The adoption of digital technologies has led to many changes in education and learning. In the richest countries, they are now part of basic skills. This increases inequalities with countries where such learning is embryonic.

The period of the Covid-19 pandemic can be seen as a natural experiment in which learning went digital overnight, across all education systems. During the Boko Haram crisis in Nigeria, the Technology Enhanced Learning for All programme used mobile phones and radios to ensure continuity of learning for 22,000 disadvantaged children, resulting in a documented improvement in literacy and numeracy skills.

“The changes resulting from the use of digital technologies are gradual, uneven and greater in some contexts than in others”, notes UNESCO. The application of digital technologies varies according to the socio-economic level of the community, the willingness and preparation of teachers, the level of education and national income. Except in the most technologically advanced countries, computers and other devices are not used in classrooms on a large scale.

“The use of technology is not universal and is not about to become so”, sums up UNESCO. It points in particular to sub-Saharan Africa’s difficulties in achieving universal access to electricity and the Internet.

A source of distraction

What’s more, the evidence on its impact is mixed: certain types of technology seem to be effective in improving certain types of learning. The short- and long-term costs of using digital technologies appear to be greatly underestimated. The most disadvantaged populations generally do not have the opportunity to benefit from these technologies.

In low-income countries, spending on technology rather than classrooms, teachers and textbooks for children who lack them makes it harder to achieve the goal of inclusive and equitable education for all enshrined in the UN’s SDG4, warns UNESCO.

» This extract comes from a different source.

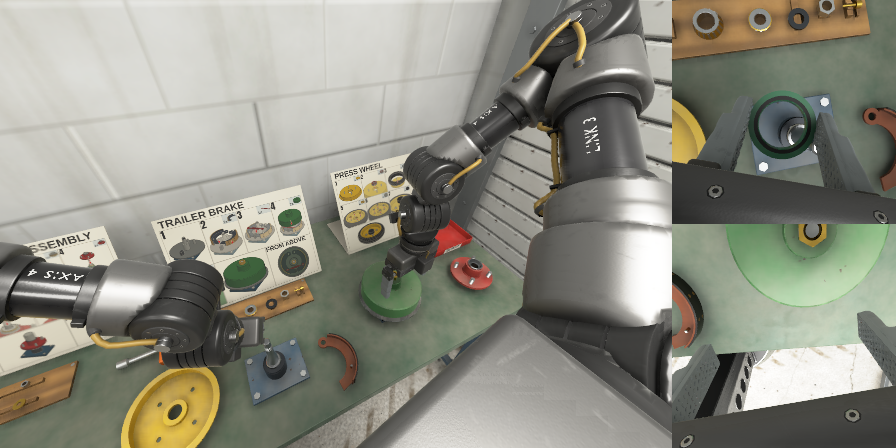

The definition of clear objectives and principles is necessary to ensure that the use of technology is beneficial and not harmful. Among the negative, even harmful, aspects of digital technologies, UNESCO points to the risk of distraction and the absence of human contact. The organisation goes on to suggest that mobile phones should be banned from schools and that the free distribution of computers should be more strictly supervised.

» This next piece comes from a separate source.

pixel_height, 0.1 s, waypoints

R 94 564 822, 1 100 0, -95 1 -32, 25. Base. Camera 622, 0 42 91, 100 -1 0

Unregulated technologies even pose threats to democracy and human rights, for example by invading privacy and stirring up hatred. Education systems must be better prepared to teach about and through digital technologies. “Impartial evidence showing that technology is being used in some places to improve education, and good examples of such use, need to be shared more widely so that the optimal mode of delivery can be assured for each context”, recommends UNESCO.

Discussions about education technology should be focused on education, not technology, says the report, which examines the issue in terms of equity and inclusion, quality and efficiency.

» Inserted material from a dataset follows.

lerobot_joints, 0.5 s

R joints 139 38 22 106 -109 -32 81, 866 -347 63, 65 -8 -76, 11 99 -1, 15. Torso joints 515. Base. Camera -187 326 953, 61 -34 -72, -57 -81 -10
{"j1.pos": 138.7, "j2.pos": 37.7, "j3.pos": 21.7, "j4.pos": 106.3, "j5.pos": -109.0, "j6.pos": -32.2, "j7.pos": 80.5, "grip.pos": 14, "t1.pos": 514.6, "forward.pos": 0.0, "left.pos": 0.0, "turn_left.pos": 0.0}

In terms of equity and inclusion, digital technologies make it possible to reduce the cost of access to education for certain disadvantaged groups: those living in isolated areas, displaced populations, those with learning difficulties, those who lack time or those who have missed out on previous educational opportunities.

The need for vigilance

Nevertheless, although access to digital technologies has expanded rapidly, it is profoundly unequal. Disadvantaged groups own fewer devices, are less connected to the internet and have fewer resources at home. The cost of many technologies is falling rapidly, but remains too high for some. Wealthier households are able to buy technologies earlier, which gives them a greater number of advantages and widens disparities.

“The digital revolution holds immeasurable potential but, just as warnings have been voiced about how it should be regulated in society, similar attention must be paid to the way it is used in education,” says Audrey Azoulay, Director General of UNESCO. “Its use must be for enhanced learning experiences and for the wellbeing of students and teachers, not to their detriment. Keep the needs of the learner first and support teachers. Online connections are no substitute for human interaction.”